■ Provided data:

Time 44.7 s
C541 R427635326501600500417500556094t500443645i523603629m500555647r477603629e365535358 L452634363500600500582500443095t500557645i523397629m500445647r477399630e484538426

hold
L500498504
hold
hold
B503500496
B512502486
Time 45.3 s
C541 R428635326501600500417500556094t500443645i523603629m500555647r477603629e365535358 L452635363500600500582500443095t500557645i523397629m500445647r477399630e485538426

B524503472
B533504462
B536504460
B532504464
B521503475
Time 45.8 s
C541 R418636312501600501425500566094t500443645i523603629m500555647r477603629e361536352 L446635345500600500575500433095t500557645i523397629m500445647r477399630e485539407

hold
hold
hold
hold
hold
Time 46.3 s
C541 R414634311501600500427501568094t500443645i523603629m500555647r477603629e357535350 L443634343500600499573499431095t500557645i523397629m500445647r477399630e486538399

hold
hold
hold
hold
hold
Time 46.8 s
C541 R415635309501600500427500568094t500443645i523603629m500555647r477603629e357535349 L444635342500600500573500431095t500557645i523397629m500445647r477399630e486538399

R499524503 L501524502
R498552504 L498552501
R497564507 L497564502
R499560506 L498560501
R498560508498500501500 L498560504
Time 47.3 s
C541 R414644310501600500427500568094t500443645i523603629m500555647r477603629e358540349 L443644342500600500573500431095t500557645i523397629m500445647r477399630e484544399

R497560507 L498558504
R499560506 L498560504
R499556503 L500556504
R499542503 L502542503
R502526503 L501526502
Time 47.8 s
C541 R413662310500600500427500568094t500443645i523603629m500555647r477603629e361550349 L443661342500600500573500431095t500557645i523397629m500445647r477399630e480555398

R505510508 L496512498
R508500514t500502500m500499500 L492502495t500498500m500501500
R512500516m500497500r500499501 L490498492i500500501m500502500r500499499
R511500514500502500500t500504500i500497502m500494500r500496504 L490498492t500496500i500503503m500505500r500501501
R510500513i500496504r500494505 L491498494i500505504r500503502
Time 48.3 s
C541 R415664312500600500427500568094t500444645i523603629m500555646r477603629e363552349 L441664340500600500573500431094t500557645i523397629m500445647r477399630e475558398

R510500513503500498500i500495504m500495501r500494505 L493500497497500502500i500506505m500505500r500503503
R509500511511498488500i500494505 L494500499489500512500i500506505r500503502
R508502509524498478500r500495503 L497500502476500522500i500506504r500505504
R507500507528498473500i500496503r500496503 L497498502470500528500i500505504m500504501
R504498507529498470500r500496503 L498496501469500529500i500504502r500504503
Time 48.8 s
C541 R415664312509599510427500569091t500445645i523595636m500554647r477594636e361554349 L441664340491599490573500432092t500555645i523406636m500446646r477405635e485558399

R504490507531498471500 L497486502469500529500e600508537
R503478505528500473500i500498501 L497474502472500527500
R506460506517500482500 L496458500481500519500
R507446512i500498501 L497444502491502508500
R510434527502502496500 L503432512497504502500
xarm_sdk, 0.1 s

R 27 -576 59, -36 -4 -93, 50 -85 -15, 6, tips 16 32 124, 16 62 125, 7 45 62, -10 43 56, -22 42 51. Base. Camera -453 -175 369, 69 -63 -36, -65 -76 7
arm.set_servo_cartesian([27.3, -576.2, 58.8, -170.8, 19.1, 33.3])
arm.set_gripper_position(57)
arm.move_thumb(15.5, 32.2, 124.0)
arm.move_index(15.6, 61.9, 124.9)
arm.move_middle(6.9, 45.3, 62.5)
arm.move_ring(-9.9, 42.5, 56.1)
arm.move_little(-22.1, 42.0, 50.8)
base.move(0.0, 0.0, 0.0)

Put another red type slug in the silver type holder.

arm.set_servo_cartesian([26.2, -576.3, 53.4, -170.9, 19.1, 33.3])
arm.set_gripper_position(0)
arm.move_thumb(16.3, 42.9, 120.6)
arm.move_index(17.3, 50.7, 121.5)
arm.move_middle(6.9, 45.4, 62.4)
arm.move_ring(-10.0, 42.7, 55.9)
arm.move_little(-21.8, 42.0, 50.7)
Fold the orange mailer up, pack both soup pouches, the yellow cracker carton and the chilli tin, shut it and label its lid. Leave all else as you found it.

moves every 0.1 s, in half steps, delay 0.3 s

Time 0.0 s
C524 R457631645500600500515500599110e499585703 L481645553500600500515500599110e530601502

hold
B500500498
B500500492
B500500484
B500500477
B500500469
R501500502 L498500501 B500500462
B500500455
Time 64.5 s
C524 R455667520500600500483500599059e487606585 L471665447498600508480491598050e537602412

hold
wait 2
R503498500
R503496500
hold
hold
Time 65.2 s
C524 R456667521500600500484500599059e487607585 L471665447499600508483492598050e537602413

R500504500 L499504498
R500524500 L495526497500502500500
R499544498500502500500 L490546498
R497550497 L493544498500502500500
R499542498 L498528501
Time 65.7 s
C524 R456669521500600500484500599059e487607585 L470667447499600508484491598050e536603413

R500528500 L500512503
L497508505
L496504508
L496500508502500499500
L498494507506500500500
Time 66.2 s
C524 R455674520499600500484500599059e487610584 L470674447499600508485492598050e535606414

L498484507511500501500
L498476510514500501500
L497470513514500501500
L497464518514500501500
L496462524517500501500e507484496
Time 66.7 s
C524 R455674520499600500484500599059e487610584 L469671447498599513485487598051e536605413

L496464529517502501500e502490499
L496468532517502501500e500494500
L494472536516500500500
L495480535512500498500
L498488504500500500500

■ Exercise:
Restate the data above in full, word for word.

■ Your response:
Time 44.7 s
C541 R427635326501600500417500556094t500443645i523603629m500555647r477603629e365535358 L452634363500600500582500443095t500557645i523397629m500445647r477399630e484538426

hold
L500498504
hold
hold
B503500496
B512502486
Time 45.3 s
C541 R428635326501600500417500556094t500443645i523603629m500555647r477603629e365535358 L452635363500600500582500443095t500557645i523397629m500445647r477399630e485538426

B524503472
B533504462
B536504460
B532504464
B521503475
Time 45.8 s
C541 R418636312501600501425500566094t500443645i523603629m500555647r477603629e361536352 L446635345500600500575500433095t500557645i523397629m500445647r477399630e485539407

hold
hold
hold
hold
hold
Time 46.3 s
C541 R414634311501600500427501568094t500443645i523603629m500555647r477603629e357535350 L443634343500600499573499431095t500557645i523397629m500445647r477399630e486538399

hold
hold
hold
hold
hold
Time 46.8 s
C541 R415635309501600500427500568094t500443645i523603629m500555647r477603629e357535349 L444635342500600500573500431095t500557645i523397629m500445647r477399630e486538399

R499524503 L501524502
R498552504 L498552501
R497564507 L497564502
R499560506 L498560501
R498560508498500501500 L498560504
Time 47.3 s
C541 R414644310501600500427500568094t500443645i523603629m500555647r477603629e358540349 L443644342500600500573500431095t500557645i523397629m500445647r477399630e484544399

R497560507 L498558504
R499560506 L498560504
R499556503 L500556504
R499542503 L502542503
R502526503 L501526502
Time 47.8 s
C541 R413662310500600500427500568094t500443645i523603629m500555647r477603629e361550349 L443661342500600500573500431095t500557645i523397629m500445647r477399630e480555398

R505510508 L496512498
R508500514t500502500m500499500 L492502495t500498500m500501500
R512500516m500497500r500499501 L490498492i500500501m500502500r500499499
R511500514500502500500t500504500i500497502m500494500r500496504 L490498492t500496500i500503503m500505500r500501501
R510500513i500496504r500494505 L491498494i500505504r500503502
Time 48.3 s
C541 R415664312500600500427500568094t500444645i523603629m500555646r477603629e363552349 L441664340500600500573500431094t500557645i523397629m500445647r477399630e475558398

R510500513503500498500i500495504m500495501r500494505 L493500497497500502500i500506505m500505500r500503503
R509500511511498488500i500494505 L494500499489500512500i500506505r500503502
R508502509524498478500r500495503 L497500502476500522500i500506504r500505504
R507500507528498473500i500496503r500496503 L497498502470500528500i500505504m500504501
R504498507529498470500r500496503 L498496501469500529500i500504502r500504503
Time 48.8 s
C541 R415664312509599510427500569091t500445645i523595636m500554647r477594636e361554349 L441664340491599490573500432092t500555645i523406636m500446646r477405635e485558399

R504490507531498471500 L497486502469500529500e600508537
R503478505528500473500i500498501 L497474502472500527500
R506460506517500482500 L496458500481500519500
R507446512i500498501 L497444502491502508500
R510434527502502496500 L503432512497504502500
xarm_sdk, 0.1 s

R 27 -576 59, -36 -4 -93, 50 -85 -15, 6, tips 16 32 124, 16 62 125, 7 45 62, -10 43 56, -22 42 51. Base. Camera -453 -175 369, 69 -63 -36, -65 -76 7
arm.set_servo_cartesian([27.3, -576.2, 58.8, -170.8, 19.1, 33.3])
arm.set_gripper_position(57)
arm.move_thumb(15.5, 32.2, 124.0)
arm.move_index(15.6, 61.9, 124.9)
arm.move_middle(6.9, 45.3, 62.5)
arm.move_ring(-9.9, 42.5, 56.1)
arm.move_little(-22.1, 42.0, 50.8)
base.move(0.0, 0.0, 0.0)

Put another red type slug in the silver type holder.

arm.set_servo_cartesian([26.2, -576.3, 53.4, -170.9, 19.1, 33.3])
arm.set_gripper_position(0)
arm.move_thumb(16.3, 42.9, 120.6)
arm.move_index(17.3, 50.7, 121.5)
arm.move_middle(6.9, 45.4, 62.4)
arm.move_ring(-10.0, 42.7, 55.9)
arm.move_little(-21.8, 42.0, 50.7)
Fold the orange mailer up, pack both soup pouches, the yellow cracker carton and the chilli tin, shut it and label its lid. Leave all else as you found it.

moves every 0.1 s, in half steps, delay 0.3 s

Time 0.0 s
C524 R457631645500600500515500599110e499585703 L481645553500600500515500599110e530601502

hold
B500500498
B500500492
B500500484
B500500477
B500500469
R501500502 L498500501 B500500462
B500500455
Time 64.5 s
C524 R455667520500600500483500599059e487606585 L471665447498600508480491598050e537602412

hold
wait 2
R503498500
R503496500
hold
hold
Time 65.2 s
C524 R456667521500600500484500599059e487607585 L471665447499600508483492598050e537602413

R500504500 L499504498
R500524500 L495526497500502500500
R499544498500502500500 L490546498
R497550497 L493544498500502500500
R499542498 L498528501
Time 65.7 s
C524 R456669521500600500484500599059e487607585 L470667447499600508484491598050e536603413

R500528500 L500512503
L497508505
L496504508
L496500508502500499500
L498494507506500500500
Time 66.2 s
C524 R455674520499600500484500599059e487610584 L470674447499600508485492598050e535606414

L498484507511500501500
L498476510514500501500
L497470513514500501500
L497464518514500501500
L496462524517500501500e507484496
Time 66.7 s
C524 R455674520499600500484500599059e487610584 L469671447498599513485487598051e536605413

L496464529517502501500e502490499
L496468532517502501500e500494500
L494472536516500500500
L495480535512500498500
L498488504500500500500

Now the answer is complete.